The ClamAV monitoring output is generated within audit logs. To access these logs, an admin must set up audit log delivery to an Amazon S3 bucket. For the JSON schema for new auditable events that are specific to ClamAV, see Audit log schemas for Capsule8 and ClamAV.
Important
It is your responsibility to review ClamAV logs. At the sole discretion of Databricks, Databricks may review these logs but does not make a commitment to do so. If the agent detects a malicious activity, it is your responsibility to triage these events and open a support ticket with Databricks if the resolution or remediation requires an action by Databricks. Databricks may take action on the basis of these logs, including suspending or terminating the resources, but does not make any commitment to do so.
When a new AMI is built, updated signature files are included within the new AMI.
Vulnerability scans (Qualys)
A monitor agent called Qualys performs vulnerability scans of the container host (VM) for certain known CVEs.
Important
The scanning happens in representative images in the Databricks environments.
You can request the Qualys scan reports from your Databricks representative.
When vulnerabilities are found via Qualys, Databricks tracks them against its Vulnerability Management SLA and releases an updated image when available. It is your responsibility to restart all compute resources regularly to keep the image up-to-date with the latest image version.
Management and upgrade of monitoring agents
The additional monitoring agents that are on the disk images used for the compute resources in the Classic data plane are part of the standard Databricks process for upgrading systems:
The Classic data plane base disk image (AMI) is owned, managed, and patched by Databricks.
Databricks delivers and applies security patches by releasing new disk images (AMIs). The delivery schedule depends on new functionality and the SLA for discovered vulnerabilities. Typical delivery is every 2-4 weeks.
The base operating system for the data plane is Ubuntu Advantage 18.04 LTS.
Databricks clusters and pro or classic SQL warehouses are ephemeral by default. Upon launch, clusters and pro or classic SQL warehouses use the latest available base image.

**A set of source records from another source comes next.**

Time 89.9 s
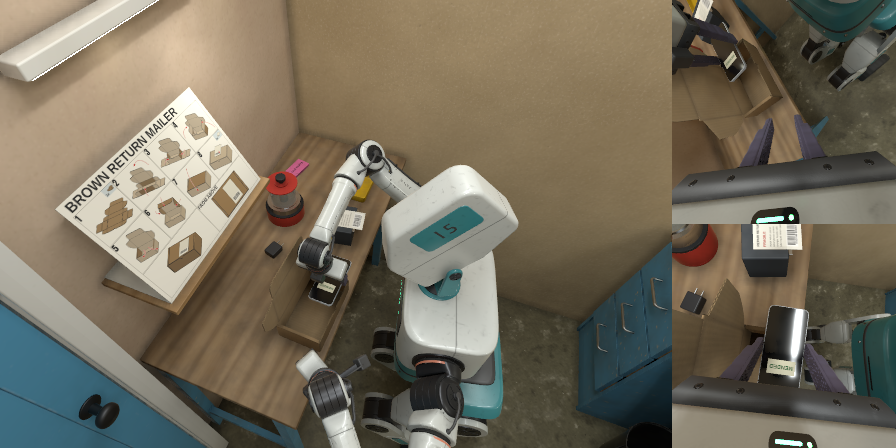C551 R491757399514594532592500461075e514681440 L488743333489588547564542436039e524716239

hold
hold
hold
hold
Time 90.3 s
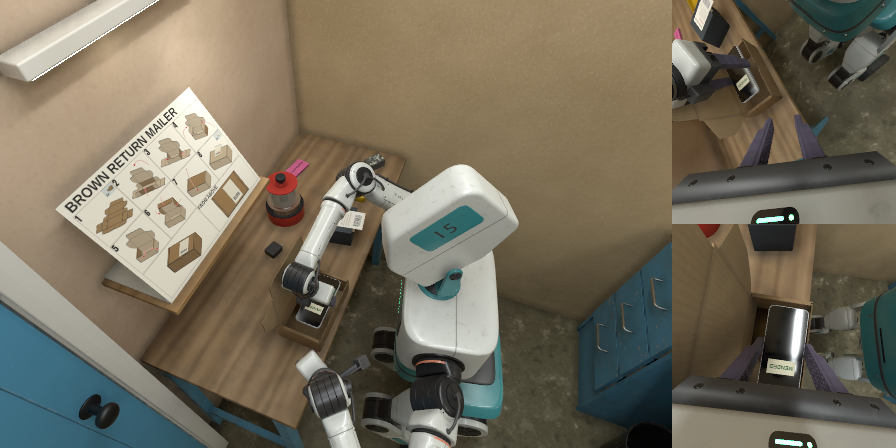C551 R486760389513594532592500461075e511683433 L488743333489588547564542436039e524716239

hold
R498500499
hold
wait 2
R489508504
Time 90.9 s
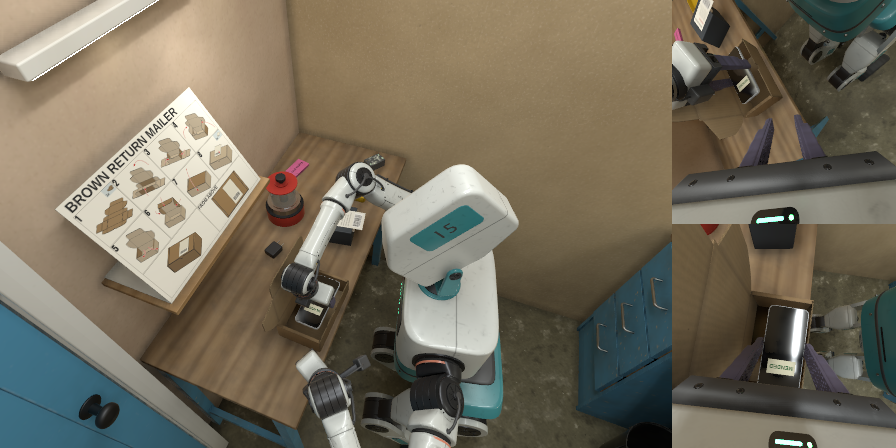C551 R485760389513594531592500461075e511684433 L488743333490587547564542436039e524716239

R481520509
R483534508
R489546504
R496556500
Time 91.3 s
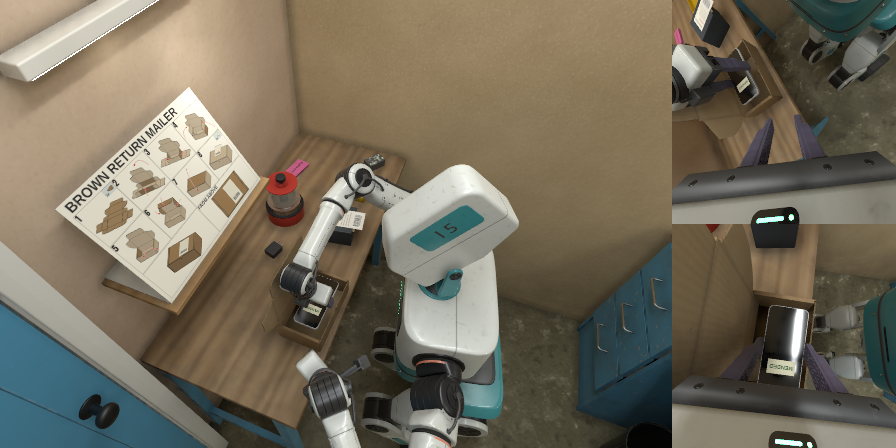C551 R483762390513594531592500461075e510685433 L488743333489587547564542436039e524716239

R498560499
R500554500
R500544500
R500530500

Older versions that may have security vulnerabilities are unavailable for new clusters.
You are responsible for ensuring that you do not have long-running clusters.

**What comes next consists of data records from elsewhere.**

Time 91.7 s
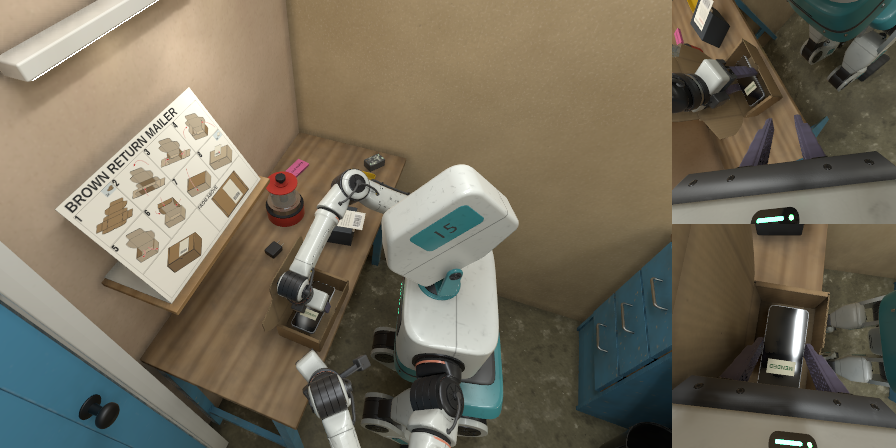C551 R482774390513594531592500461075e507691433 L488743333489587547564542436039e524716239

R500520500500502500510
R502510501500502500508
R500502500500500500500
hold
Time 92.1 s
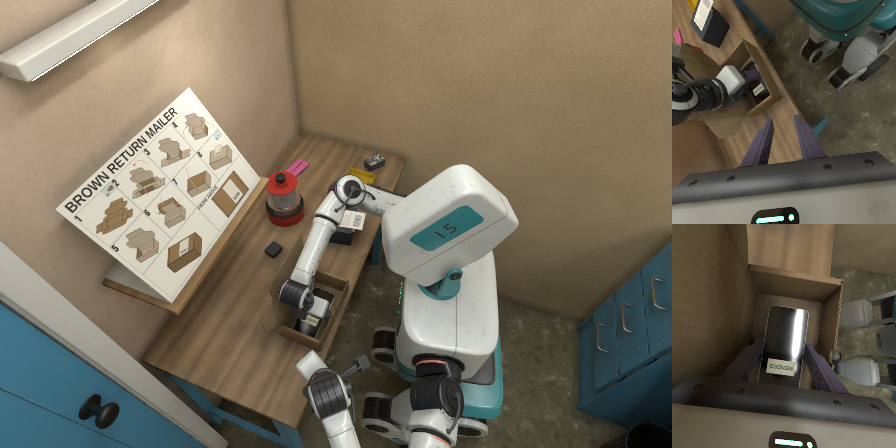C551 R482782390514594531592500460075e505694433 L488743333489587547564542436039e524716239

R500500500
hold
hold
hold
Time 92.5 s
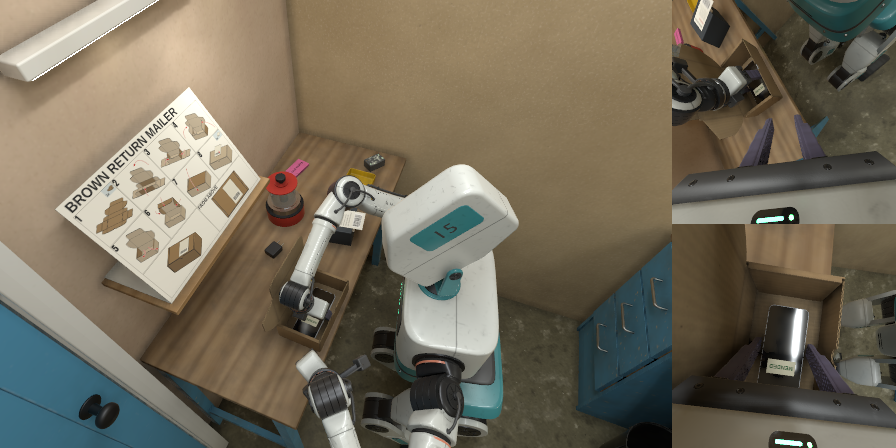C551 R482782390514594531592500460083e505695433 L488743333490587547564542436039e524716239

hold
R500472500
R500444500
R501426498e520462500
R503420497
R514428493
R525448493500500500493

You are responsible for restarting clusters (using the UI or API) regularly to ensure they use the latest patched host VM images.
Databricks can share upon request a Databricks notebook that lists your workspace’s running clusters and identifies hosts older than a specified number of days and optionally restart a cluster.
Monitor agent termination
If a monitor agent on the worker VM is found to be not running due to crash or other termination, the system will attempt to restart the agent.

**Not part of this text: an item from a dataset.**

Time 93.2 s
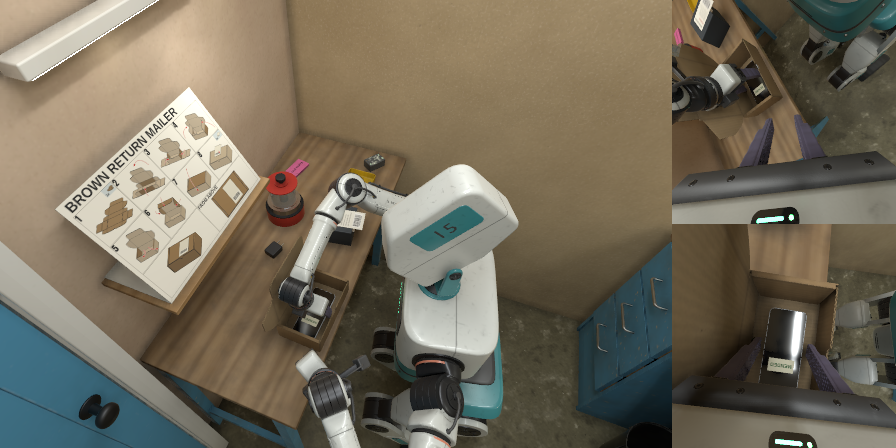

Data retention policy for monitor agent data
ClamAV and Capsule8 logs are sent to your own Amazon S3 bucket as part of audit log delivery. Retention, ingestion, and analysis of these logs is your responsibility.
Qualys vulnerability reports and logs are retained for at least one year by Databricks in the Qualys SaaS platform. You can request the vulnerability reports if needed. You can request the logs from your Databricks representative.